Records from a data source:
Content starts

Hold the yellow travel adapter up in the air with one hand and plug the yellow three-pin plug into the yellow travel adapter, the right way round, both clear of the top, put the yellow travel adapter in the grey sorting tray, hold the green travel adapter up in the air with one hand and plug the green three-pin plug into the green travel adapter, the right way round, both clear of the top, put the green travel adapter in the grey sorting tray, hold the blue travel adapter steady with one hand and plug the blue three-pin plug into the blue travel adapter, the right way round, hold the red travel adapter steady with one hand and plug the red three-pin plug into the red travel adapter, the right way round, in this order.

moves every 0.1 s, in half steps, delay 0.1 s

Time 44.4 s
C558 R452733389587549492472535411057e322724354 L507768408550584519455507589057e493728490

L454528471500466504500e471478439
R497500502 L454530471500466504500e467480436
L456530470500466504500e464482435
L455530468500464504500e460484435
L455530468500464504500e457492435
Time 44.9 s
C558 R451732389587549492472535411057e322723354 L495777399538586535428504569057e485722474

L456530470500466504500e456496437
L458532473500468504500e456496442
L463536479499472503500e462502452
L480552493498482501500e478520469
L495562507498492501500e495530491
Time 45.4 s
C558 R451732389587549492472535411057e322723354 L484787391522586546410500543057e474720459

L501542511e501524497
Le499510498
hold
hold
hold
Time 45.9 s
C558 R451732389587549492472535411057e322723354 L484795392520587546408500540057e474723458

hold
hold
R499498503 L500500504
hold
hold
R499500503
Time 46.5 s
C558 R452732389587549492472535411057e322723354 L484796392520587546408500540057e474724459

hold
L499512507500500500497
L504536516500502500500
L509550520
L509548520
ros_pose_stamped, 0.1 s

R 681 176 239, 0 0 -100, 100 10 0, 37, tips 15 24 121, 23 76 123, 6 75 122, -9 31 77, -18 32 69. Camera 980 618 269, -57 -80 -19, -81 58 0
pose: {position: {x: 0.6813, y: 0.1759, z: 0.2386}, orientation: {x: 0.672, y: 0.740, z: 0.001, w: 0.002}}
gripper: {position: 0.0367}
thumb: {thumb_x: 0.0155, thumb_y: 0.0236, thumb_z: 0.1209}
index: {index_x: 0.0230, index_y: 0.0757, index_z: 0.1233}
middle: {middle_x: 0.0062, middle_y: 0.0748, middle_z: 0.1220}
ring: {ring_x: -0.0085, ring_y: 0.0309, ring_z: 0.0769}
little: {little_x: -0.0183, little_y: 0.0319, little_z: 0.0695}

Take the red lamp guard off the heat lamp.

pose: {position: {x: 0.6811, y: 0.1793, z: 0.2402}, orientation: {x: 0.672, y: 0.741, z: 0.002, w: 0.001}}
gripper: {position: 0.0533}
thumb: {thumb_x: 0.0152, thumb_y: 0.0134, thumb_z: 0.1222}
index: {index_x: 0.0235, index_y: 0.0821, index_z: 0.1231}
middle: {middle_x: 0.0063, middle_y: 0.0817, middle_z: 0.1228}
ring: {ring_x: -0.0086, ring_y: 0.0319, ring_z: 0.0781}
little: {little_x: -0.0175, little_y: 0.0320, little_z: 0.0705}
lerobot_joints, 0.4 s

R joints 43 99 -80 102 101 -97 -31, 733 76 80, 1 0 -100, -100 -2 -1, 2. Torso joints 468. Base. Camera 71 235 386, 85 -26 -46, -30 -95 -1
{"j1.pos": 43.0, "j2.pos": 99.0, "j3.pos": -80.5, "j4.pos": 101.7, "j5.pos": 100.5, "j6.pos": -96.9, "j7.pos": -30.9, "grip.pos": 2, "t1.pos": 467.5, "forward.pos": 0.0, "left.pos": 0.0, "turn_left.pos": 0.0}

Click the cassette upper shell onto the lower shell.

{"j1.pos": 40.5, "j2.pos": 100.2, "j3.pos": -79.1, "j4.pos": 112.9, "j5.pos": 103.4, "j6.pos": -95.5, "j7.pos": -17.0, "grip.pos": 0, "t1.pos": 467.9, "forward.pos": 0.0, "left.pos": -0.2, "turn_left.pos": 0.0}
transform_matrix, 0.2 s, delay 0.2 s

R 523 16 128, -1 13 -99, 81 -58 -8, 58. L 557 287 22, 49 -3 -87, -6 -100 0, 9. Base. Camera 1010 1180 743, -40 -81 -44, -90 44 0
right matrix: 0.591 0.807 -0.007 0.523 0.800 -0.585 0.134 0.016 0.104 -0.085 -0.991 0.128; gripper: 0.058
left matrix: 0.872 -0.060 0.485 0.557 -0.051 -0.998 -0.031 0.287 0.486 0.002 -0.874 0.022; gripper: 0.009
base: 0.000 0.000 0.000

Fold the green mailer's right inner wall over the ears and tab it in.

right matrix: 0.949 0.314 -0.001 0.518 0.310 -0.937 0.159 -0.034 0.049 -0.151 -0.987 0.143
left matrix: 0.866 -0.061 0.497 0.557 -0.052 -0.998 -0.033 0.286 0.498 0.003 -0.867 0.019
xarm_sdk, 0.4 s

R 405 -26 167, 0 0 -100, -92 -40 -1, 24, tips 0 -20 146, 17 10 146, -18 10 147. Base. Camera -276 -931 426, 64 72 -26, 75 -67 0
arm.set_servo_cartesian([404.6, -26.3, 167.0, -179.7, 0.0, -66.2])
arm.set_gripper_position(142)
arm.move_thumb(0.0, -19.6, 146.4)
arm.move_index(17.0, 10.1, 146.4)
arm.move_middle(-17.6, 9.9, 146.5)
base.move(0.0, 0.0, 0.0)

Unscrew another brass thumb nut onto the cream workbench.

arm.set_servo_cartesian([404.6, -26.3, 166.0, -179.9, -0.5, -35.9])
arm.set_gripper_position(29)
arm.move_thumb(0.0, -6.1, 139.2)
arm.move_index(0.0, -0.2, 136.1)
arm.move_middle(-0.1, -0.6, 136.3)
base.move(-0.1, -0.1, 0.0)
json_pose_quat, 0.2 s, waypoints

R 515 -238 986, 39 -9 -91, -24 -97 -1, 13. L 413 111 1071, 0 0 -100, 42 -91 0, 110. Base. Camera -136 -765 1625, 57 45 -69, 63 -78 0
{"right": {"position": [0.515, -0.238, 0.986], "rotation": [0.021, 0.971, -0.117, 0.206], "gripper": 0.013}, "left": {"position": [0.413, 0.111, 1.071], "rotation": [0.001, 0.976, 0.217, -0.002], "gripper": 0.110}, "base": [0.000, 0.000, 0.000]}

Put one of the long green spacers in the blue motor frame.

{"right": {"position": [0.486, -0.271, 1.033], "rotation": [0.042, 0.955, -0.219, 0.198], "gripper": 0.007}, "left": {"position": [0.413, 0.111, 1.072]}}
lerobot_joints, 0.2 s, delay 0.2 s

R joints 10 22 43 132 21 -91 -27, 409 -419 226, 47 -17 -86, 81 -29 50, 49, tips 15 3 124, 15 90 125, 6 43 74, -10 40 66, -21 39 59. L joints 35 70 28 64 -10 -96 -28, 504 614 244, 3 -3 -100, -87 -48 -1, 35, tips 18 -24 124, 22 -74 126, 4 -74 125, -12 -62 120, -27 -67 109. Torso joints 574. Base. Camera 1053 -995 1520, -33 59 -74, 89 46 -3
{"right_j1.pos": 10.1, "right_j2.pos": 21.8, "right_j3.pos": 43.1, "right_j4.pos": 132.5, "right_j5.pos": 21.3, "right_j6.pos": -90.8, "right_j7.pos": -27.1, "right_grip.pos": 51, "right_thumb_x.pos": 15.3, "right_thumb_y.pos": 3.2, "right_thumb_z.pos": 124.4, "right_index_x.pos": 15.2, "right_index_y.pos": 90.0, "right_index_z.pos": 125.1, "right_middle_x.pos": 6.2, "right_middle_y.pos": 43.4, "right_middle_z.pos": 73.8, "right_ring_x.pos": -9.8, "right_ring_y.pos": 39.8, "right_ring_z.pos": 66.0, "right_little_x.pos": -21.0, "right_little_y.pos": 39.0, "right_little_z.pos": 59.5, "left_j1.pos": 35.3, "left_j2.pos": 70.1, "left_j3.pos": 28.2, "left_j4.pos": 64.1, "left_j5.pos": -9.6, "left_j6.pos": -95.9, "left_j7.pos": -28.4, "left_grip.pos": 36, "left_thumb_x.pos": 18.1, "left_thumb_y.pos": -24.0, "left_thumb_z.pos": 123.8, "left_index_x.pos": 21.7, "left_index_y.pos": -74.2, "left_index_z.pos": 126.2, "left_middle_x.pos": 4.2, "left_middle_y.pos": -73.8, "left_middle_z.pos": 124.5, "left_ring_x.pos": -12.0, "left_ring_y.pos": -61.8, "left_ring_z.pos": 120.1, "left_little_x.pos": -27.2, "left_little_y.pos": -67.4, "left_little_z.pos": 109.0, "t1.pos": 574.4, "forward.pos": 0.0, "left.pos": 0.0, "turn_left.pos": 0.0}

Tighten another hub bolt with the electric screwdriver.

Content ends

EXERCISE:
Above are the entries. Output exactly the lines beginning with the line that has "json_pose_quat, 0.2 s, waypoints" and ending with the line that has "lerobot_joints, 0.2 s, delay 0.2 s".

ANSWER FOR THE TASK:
json_pose_quat, 0.2 s, waypoints

R 515 -238 986, 39 -9 -91, -24 -97 -1, 13. L 413 111 1071, 0 0 -100, 42 -91 0, 110. Base. Camera -136 -765 1625, 57 45 -69, 63 -78 0
{"right": {"position": [0.515, -0.238, 0.986], "rotation": [0.021, 0.971, -0.117, 0.206], "gripper": 0.013}, "left": {"position": [0.413, 0.111, 1.071], "rotation": [0.001, 0.976, 0.217, -0.002], "gripper": 0.110}, "base": [0.000, 0.000, 0.000]}

Put one of the long green spacers in the blue motor frame.

{"right": {"position": [0.486, -0.271, 1.033], "rotation": [0.042, 0.955, -0.219, 0.198], "gripper": 0.007}, "left": {"position": [0.413, 0.111, 1.072]}}
lerobot_joints, 0.2 s, delay 0.2 s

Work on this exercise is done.